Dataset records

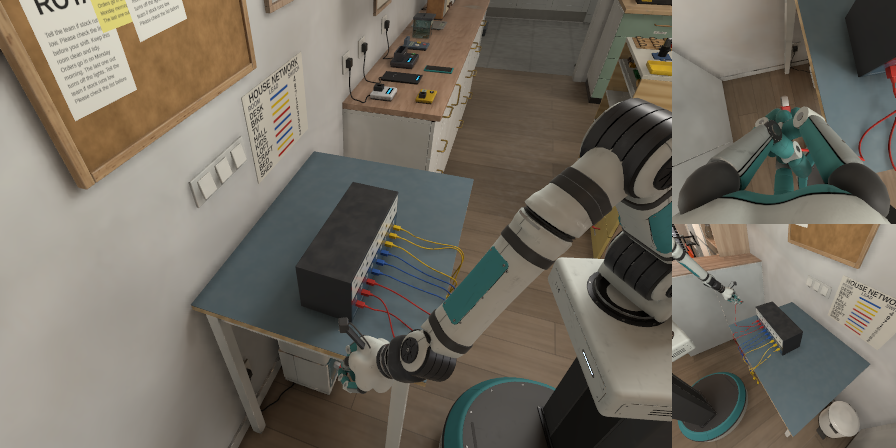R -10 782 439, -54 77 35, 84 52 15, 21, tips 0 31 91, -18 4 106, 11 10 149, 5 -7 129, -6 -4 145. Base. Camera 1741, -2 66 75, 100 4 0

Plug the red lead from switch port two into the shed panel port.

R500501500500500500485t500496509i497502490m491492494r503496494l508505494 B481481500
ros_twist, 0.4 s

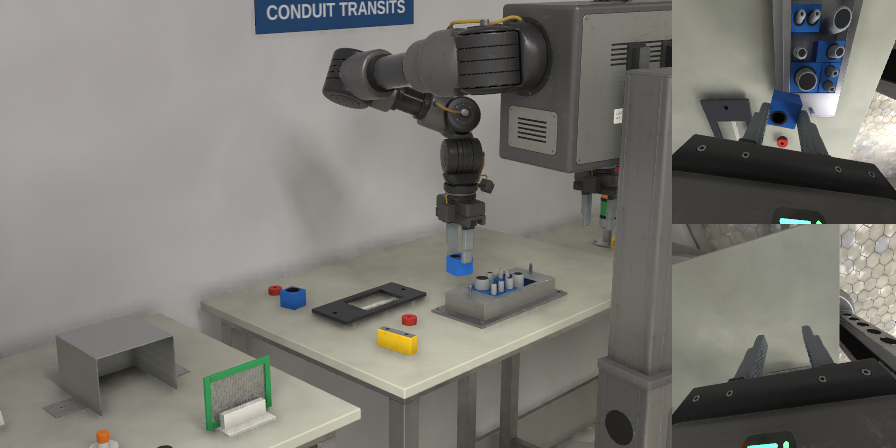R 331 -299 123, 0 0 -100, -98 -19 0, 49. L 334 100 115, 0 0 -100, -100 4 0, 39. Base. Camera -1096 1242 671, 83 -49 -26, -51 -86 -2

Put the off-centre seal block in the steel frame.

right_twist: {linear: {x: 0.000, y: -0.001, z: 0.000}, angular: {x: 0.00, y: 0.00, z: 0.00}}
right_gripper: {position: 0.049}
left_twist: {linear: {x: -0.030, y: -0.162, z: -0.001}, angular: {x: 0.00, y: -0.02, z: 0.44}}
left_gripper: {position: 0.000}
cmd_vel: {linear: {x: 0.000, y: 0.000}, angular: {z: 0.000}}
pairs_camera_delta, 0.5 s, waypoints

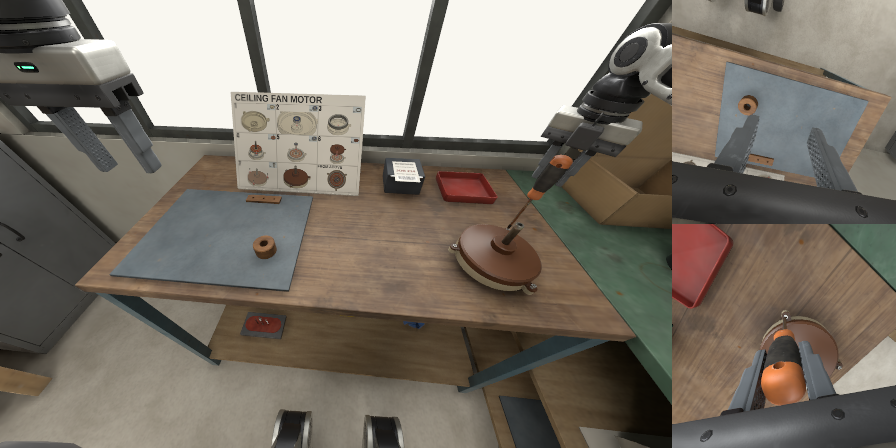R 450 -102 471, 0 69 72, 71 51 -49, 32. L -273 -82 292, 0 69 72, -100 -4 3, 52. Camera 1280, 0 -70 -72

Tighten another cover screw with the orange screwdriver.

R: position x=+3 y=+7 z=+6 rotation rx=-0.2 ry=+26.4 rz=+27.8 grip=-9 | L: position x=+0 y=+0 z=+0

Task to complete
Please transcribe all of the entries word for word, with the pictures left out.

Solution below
R -10 782 439, -54 77 35, 84 52 15, 21, tips 0 31 91, -18 4 106, 11 10 149, 5 -7 129, -6 -4 145. Base. Camera 1741, -2 66 75, 100 4 0

Plug the red lead from switch port two into the shed panel port.

R500501500500500500485t500496509i497502490m491492494r503496494l508505494 B481481500
ros_twist, 0.4 s

R 331 -299 123, 0 0 -100, -98 -19 0, 49. L 334 100 115, 0 0 -100, -100 4 0, 39. Base. Camera -1096 1242 671, 83 -49 -26, -51 -86 -2

Put the off-centre seal block in the steel frame.

right_twist: {linear: {x: 0.000, y: -0.001, z: 0.000}, angular: {x: 0.00, y: 0.00, z: 0.00}}
right_gripper: {position: 0.049}
left_twist: {linear: {x: -0.030, y: -0.162, z: -0.001}, angular: {x: 0.00, y: -0.02, z: 0.44}}
left_gripper: {position: 0.000}
cmd_vel: {linear: {x: 0.000, y: 0.000}, angular: {z: 0.000}}
pairs_camera_delta, 0.5 s, waypoints

R 450 -102 471, 0 69 72, 71 51 -49, 32. L -273 -82 292, 0 69 72, -100 -4 3, 52. Camera 1280, 0 -70 -72

Tighten another cover screw with the orange screwdriver.

R: position x=+3 y=+7 z=+6 rotation rx=-0.2 ry=+26.4 rz=+27.8 grip=-9 | L: position x=+0 y=+0 z=+0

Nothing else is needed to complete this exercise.